Não é possível afirmar com certeza quanto ganha em média um entregador OL. Oficialmente, o IFood nunca afirmou que trabalhadores desse modelo recebem mais ou menos pedidos do que os atuam na “nuvem”.
Porém, alguns entregadores afirmam que no sistema terceirizado conseguem ter uma renda maior. Nesse sentido, há diversos vídeos no YouTube com relatos de aumento de renda. Um deles foi feito Jeff Fernandes, de 23 anos, que faz entregas no Recife e tem uma canal de vídeos onde conta sua rotina.
“Quando eu era ‘nuvem’, precisava trabalhar 12 ou 13 horas para ganhar R$ 80 por dia. Hoje, como entregador OL, ganho R$ 100 em pouco mais de sete horas diárias. Hoje consigo ganhar entre R$ 2.800 e R$ 3.100 por mês, bem mais do que eu recebia na ‘nuvem'”, diz.
Por outro lado, segundo Jeff, não dá para creditar seu aumento de renda apenas ao modelo que utiliza. Nessa conta, entra também sua pontuação alta no app — uma média de avaliações feitas por clientes, entre outros fatores. “Meu score é alto e isso tem influência nas corridas que eu recebo”, diz.

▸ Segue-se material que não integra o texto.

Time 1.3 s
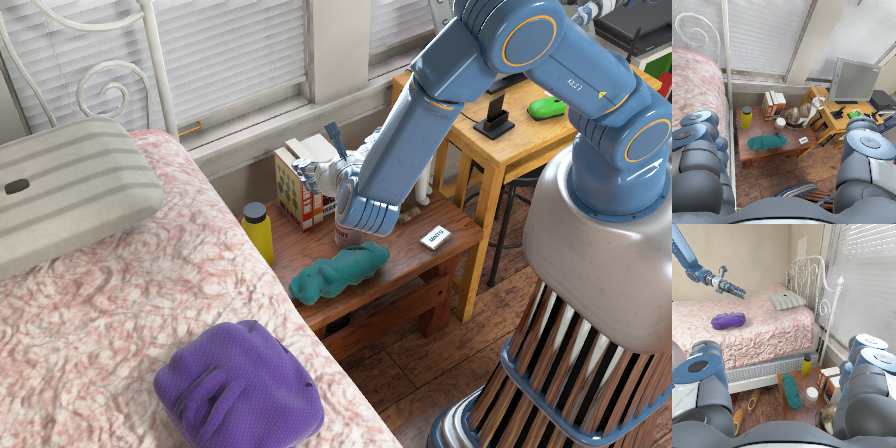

Já Hannah Jacomme Gouvêa, de 31 anos, conta nunca ter ganhado mais de R$ 840 por quinzena. Para ela, que atuou três meses como OL, o trabalho no modelo “não vale a pena, pois os gastos e riscos são muitos” — e o número de corridas depende muito de sua pontuação no app, diz. Por meio de mensagens de WhatsApp, a entregadora fez um desabafo sobre sua rotina estressante de trabalho:
“Somos nós que custeados tudo: pneu furado, gasolina, capacete, comida e até a mochila. Se quebra a alça da mochila ou o isopor, nós que pagamos. O app não tem filtro e manda a gente buscar compras dignas de quem tem carro, e eu não estou exagerando. Já fui buscar compra que tinha balde, vassoura, sabão em pó, galão grande de amaciante e cândida, frango, farinha de trigo, tudo isso para eu levar na bag. E, sim, me lembro dessa compra, porque foi um dos dias mais estressantes: fiquei no mercado mais de uma hora, esperando o app mandar outro entregador pra me ajudar. Depois desse tempo todo, o suporte disse que não tinha conseguido nenhum e que era para eu levar apenas o que pudesse. Chegando no cliente, tive que explicar toda essa ladainha. E isso para nada, porque ele ficou bravo comigo do mesmo jeito. E com certeza me avaliou mal no app, e isso faz o quê? Baixa a pontuação.”